Литмир - Электронная Библиотека
A
A

Ценности, которые с таким рвением отстаивали обе дамы, были весьма разнообразны, имя же им — развлечение. Не вдаваясь в теорию, они интуитивно почувствовали, что нация в ближайшее десятилетие отдаст предпочтение именно этой индустрии. За редким исключением, американский кинематограф проигнорировал такие явления, как набиравший силу фашизм, трагизм человеческих страданий во времена Депрессии, гражданскую войну в Испании, безумное процветание коррупции в гражданских учреждениях страны. Если эти темы и затрагивались, то облекались таким густым слоем сахарного сиропа и сантиментов, что удары смягчались и раны затягивались сами собой.

Свирепое отношение двух дам к коммунизму можно сравнить только со схожей ситуацией в Стране Советов. Я вспомнил об этом лет десять спустя, когда приехал в Советский Союз и узнал о постановлениях партии, где от писателей требовали прекратить критику и только хвалить все либо заткнуться. Точно так же американское кино было призвано превозносить американские ценности, суть которых сводилась к идее развлечения. Я не один год размышлял, не была ли деятельность Комиссии против левых актеров в Голливуде спровоцирована не совсем осознанным страхом, что они могут ввергнуть страну в пучину бедствий, создав угрозу индустрии развлечений.
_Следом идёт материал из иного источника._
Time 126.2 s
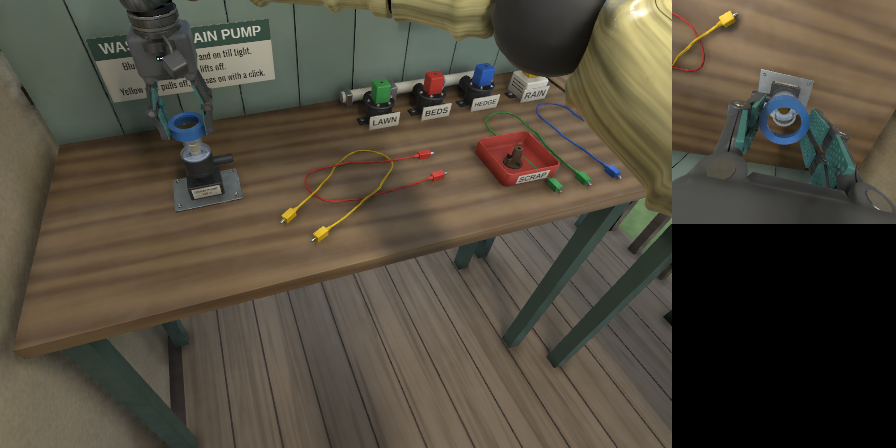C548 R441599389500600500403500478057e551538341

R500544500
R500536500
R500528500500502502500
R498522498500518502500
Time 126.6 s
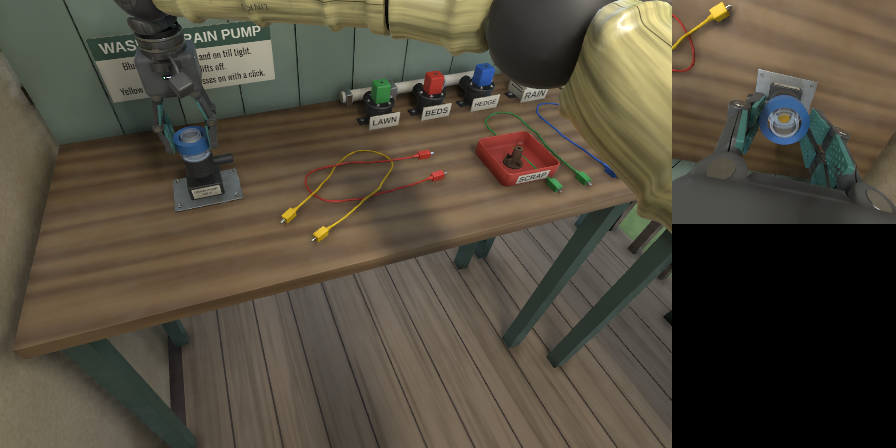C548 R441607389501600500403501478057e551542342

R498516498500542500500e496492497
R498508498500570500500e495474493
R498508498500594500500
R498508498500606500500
Стараясь доказать отсутствие в своих сценариях политической подоплеки, подрывающей идею развлечения, некоторые сценаристы дошли до того, что приносили на заседания Комиссии кипы собственных произведений. Похоже, их действительно заставили уверовать, что чем глупее текст, тем он более проамериканский.

Мэтр высокой комедии, всеми признанный преуспевающий Теренц Рэттиган, устроил у себя дома в Лондоне прием в честь Мэрилин. В огромной зале строгого стиля небольшой оркестрик исполнял американские шлягеры, а лучшие представители английского театра танцевали или стоя болтали. В конце залы, подобно жрице в храме, в высоком резном кресле восседала взирающая на всех сверху вниз расплывшаяся женщина в черной кружевной мантилье. Это была Луэлла Парсенс. Она приветствовала всех сидя. Узнав, кто это, я удивился, что она имеет такое влияние в Англии. К креслу тянулась цепочка людей — актеры и режиссеры со своими спутницами подходили на поклон. Дама была в восторге — еще бы, ей воздавал должное не какой-нибудь голливудский schlock[20], а настоящая английская публика.
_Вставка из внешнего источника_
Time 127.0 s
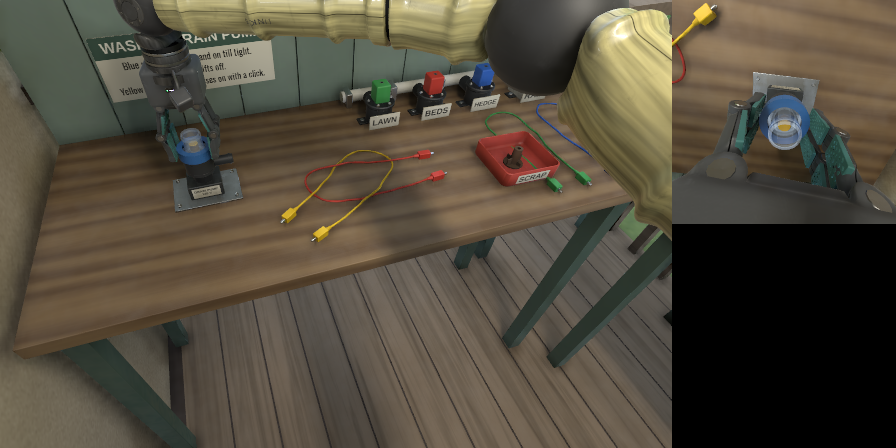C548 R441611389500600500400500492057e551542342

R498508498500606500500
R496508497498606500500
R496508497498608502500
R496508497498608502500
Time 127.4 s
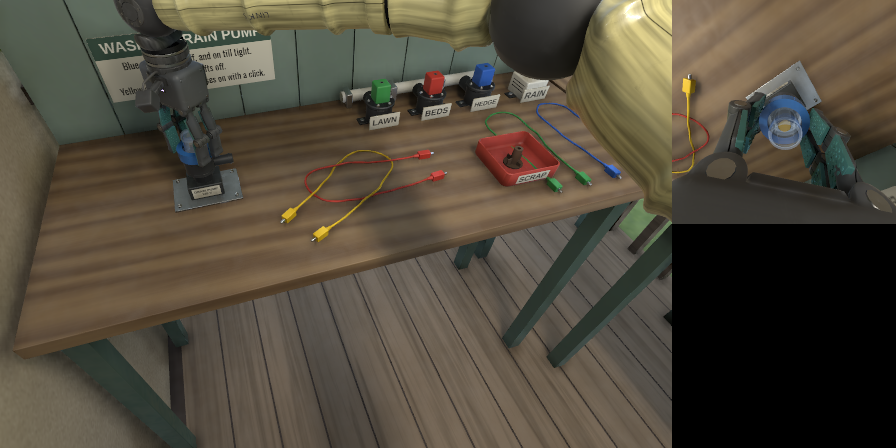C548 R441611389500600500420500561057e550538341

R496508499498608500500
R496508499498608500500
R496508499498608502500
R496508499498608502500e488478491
Странно, но ее лицо расплылось от удовольствия, когда ей представили меня. Изможденная физиономия хранила следы усталости от вечного выведывания чьих-то тайн, десятилетиями читаемых ею на чужих лицах с уверенностью, что в этом и состоит ее работа. Она наклонилась ко мне, протянув руку, и с типичным среднеамериканским занудством пригласила сесть рядом.
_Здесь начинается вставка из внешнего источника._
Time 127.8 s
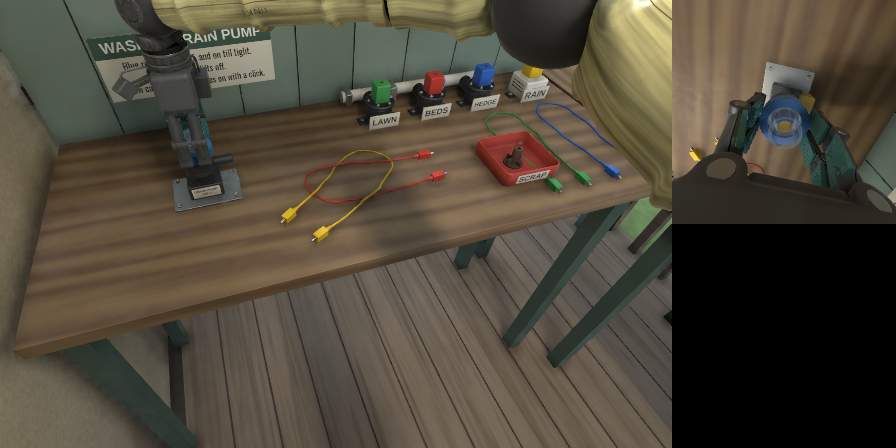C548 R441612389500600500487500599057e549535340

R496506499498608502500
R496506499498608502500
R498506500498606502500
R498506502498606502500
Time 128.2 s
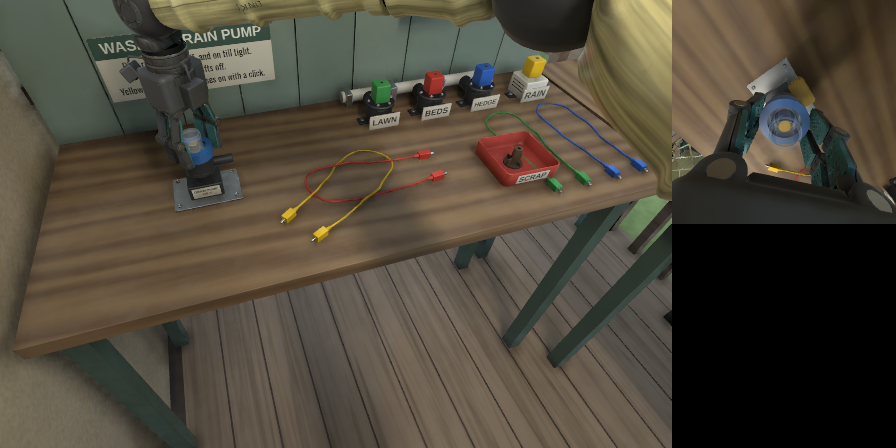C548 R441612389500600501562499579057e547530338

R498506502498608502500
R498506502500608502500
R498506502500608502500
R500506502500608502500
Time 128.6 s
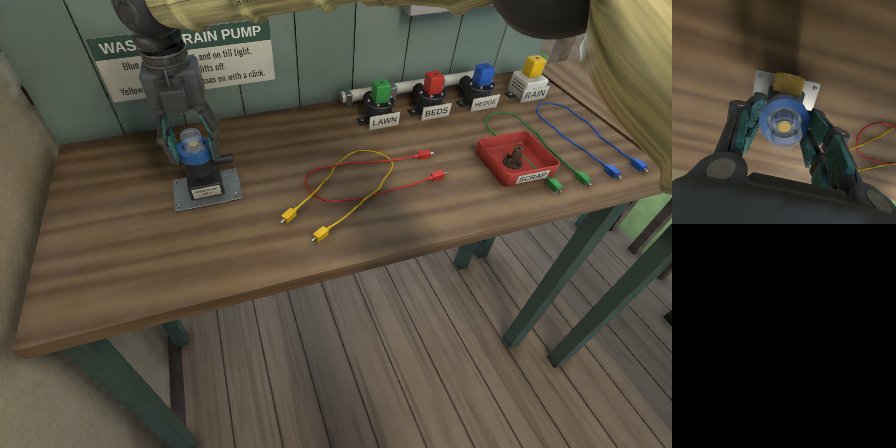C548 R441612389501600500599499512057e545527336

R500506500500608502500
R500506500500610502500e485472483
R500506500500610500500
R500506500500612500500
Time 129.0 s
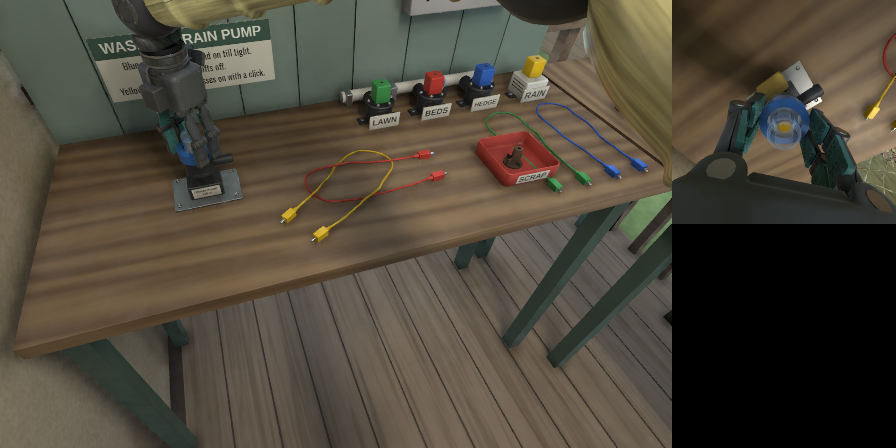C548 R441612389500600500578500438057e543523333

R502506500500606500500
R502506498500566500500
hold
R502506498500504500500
— Ах, как я рада вас видеть! Ну пожалуйста! Ну присядьте!

Я опустился в низкое кресло возле нее и поднял глаза, как на папу римского.

— Какое чудо, что вы приехали вместе с Мэрилин! Мы все так любим ее! Как приятно, что она наконец-то счастлива!

Мне оставалось только кивать, вспоминая о статьях, где эта дама презрительно высмеивала Мэрилин, если та вдруг решалась в чем-то отойти от стереотипа судьбы восходящей кинозвезды и тем угрожала индустрии развлечений.

Я еще раз оглядел блистательное собрание. Все было похоже на сон, будто меня заперли вместе с сотней актеров в театре и они ничего не могут поделать, чтобы не разыгрывать мизансцены или не танцевать, хотя среди них были действительно талантливые люди, по-доброму настроенные к Мэрилин. Я почувствовал, что устал разбираться, кто искренен, а кто нет. Захотелось покинуть это представление и уехать домой.

VII

Название пьесы «Музыка для глухих» лучше всего отражало мое состояние по возвращении в Штаты, ту атмосферу, в которую я попал. Дирижируя первым исполнением своей Девятой симфонии, Бетховен, утративший к тому времени слух, разошелся с оркестром — взмахивая руками, он слышал одно, а публика — совершенно другое.

Я точно так же выпал из ритма времени. Казалось, вместо искусства страна решила потворствовать своим желаниям, и надо было быть очень неискушенным, чтобы узреть в этом нечто подлинное. В воздухе витал цветочный аромат нигилизма, но кто был я, чтобы выносить приговор? Иметь собственное суждение становилось все труднее. Однако мне от этого было легче, ибо я устал от морализаторства тридцатых и сороковых годов.

Нам удалось снять на удивление недорогую просторную квартиру на правом берегу Ист-Ривер. Жизнь входила в свою колею. По утрам Мэрилин отправлялась к врачу-психоаналитику, днем шла на квартиру к Страсбергам, где брала частные уроки у Ли. Время от времени мы навещали моих родителей в Бруклине. По этому случаю они собирали соседей, застенчиво выказывавших Мэрилин свое восхищение. Когда мы выходили из их скромного домика, на улице поджидала ватага ребятишек. Мэрилин не гнушалась общением с этими простыми людьми и с особой теплотой относилась к моему старику отцу, который при виде ее весь светился. Он всегда отдавал предпочтение людям со светлой кожей и умел ценить женскую красоту, но ее согревало то, как он по-отечески потакал ей. Он носил в нагрудном кармане потрепанную газетную фотографию, где они были вместе, и показывал каждому встречному. С возрастом он стал беззащитным, и Мэрилин испытывала к нему острую нежность. Пристроившись рядом с ним на диване, она забывала о своих неприятностях. В ее присутствии в нем просыпались увядшие чувства. Она обратила мое внимание на то, как глубоко он многое понимает, на его вкус к театру, обстоятельные суждения об актерах. В отличие от мамы, в который раз убедился я, он был трезв и несентиментален: отца труднее было провести претенциозным или дурацким сценарием. По его реакции я мог судить, получится в будущем из моего рассказа пьеса или нет. Поскольку он едва читал и писал, то чутко воспринимал все на слух, внимая жадно, по-крестьянски. И никогда не притворялся, что обладает вкусом или знаниями, но реагировал на все очень естественно. Если ему было что-то непонятно в моих словах, значит, я что-то сам для себя еще не уяснил или, хуже, скатился в заумь и нес чепуху. По его голубым глазам порою читалось, что он отчетливо видит то, о чем я рассказываю, и появлялась уверенность: я еще скажу живое и подлинное слово.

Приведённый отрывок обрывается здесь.